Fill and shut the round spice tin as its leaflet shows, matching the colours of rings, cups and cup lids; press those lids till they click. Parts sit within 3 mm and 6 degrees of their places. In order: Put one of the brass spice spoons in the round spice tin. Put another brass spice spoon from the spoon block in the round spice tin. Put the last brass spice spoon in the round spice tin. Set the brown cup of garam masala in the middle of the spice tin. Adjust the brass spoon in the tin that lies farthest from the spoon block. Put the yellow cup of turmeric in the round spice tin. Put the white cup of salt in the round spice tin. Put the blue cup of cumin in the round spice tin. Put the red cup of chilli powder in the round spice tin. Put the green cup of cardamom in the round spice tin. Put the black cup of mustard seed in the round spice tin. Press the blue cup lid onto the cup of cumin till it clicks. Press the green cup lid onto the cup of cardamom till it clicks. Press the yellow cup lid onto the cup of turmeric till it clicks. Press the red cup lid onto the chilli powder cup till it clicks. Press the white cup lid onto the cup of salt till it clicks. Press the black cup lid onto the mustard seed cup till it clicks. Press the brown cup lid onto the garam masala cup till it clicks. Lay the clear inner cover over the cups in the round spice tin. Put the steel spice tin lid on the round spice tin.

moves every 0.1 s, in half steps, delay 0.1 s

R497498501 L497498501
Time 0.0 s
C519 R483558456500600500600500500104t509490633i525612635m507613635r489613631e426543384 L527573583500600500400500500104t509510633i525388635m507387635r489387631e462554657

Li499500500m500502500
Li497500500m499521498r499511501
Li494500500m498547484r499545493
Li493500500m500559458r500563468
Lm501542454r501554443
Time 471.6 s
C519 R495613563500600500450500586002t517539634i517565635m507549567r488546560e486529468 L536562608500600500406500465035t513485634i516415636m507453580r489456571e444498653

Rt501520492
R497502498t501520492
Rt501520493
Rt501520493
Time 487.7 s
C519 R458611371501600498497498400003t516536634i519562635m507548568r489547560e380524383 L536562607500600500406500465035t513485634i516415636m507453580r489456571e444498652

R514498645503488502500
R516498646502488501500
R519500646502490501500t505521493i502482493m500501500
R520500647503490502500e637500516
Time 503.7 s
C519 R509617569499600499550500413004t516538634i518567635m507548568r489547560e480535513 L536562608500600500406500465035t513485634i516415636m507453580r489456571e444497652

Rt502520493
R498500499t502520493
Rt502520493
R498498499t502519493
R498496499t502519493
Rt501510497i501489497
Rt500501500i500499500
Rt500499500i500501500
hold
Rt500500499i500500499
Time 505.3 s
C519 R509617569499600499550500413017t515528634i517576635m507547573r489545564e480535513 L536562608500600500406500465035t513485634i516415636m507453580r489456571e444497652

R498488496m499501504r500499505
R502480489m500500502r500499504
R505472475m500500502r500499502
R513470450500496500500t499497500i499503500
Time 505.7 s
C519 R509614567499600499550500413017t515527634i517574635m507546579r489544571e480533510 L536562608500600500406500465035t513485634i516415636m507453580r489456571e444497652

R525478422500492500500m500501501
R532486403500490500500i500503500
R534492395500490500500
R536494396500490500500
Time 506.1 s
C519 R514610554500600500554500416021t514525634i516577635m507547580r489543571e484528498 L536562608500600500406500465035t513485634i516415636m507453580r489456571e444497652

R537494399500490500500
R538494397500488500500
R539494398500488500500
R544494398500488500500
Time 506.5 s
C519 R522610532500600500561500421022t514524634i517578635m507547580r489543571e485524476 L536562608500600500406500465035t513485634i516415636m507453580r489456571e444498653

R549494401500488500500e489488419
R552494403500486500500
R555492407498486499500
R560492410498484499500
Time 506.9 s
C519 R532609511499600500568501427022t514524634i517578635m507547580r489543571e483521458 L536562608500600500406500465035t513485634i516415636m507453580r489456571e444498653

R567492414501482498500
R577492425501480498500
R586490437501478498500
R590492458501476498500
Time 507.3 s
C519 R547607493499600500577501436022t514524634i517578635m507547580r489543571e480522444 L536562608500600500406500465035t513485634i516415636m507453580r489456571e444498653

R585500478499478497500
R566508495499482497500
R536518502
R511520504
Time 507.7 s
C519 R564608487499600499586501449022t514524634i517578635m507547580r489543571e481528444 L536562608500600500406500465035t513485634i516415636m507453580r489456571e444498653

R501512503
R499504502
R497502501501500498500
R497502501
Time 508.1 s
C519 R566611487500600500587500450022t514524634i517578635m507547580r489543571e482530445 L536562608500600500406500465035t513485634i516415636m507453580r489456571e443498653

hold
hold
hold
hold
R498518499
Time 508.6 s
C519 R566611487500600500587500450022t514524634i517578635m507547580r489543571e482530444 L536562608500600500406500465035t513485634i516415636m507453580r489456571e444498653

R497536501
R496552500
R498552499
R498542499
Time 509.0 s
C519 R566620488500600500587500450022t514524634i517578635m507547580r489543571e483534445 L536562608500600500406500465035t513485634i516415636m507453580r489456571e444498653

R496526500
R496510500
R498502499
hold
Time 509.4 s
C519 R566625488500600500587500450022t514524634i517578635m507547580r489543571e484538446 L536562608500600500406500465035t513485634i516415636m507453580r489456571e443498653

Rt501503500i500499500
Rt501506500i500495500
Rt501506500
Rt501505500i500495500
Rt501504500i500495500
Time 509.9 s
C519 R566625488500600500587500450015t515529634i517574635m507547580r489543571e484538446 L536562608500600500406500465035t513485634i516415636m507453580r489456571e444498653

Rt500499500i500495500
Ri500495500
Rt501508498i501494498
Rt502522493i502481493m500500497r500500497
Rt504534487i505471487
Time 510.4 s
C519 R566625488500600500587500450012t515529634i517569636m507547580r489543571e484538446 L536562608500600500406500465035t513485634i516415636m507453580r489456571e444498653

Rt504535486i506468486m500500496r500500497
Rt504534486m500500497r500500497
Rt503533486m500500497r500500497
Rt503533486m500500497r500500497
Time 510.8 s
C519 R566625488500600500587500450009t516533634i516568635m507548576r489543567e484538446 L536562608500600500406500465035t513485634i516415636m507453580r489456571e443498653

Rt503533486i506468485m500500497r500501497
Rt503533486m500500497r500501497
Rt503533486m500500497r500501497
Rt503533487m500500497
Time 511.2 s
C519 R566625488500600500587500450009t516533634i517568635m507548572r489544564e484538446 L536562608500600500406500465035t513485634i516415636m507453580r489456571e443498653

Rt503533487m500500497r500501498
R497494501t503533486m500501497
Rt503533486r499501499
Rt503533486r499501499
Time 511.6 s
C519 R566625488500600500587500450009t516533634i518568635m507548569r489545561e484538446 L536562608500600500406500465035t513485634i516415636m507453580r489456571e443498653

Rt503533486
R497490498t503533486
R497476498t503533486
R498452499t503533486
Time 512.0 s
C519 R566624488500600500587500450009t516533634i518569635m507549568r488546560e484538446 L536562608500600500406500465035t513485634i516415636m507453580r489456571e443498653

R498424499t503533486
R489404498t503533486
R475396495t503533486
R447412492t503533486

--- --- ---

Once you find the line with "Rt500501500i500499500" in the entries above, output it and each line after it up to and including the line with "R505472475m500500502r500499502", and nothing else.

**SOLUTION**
Rt500501500i500499500
Rt500499500i500501500
hold
Rt500500499i500500499
Time 505.3 s
C519 R509617569499600499550500413017t515528634i517576635m507547573r489545564e480535513 L536562608500600500406500465035t513485634i516415636m507453580r489456571e444497652

R498488496m499501504r500499505
R502480489m500500502r500499504
R505472475m500500502r500499502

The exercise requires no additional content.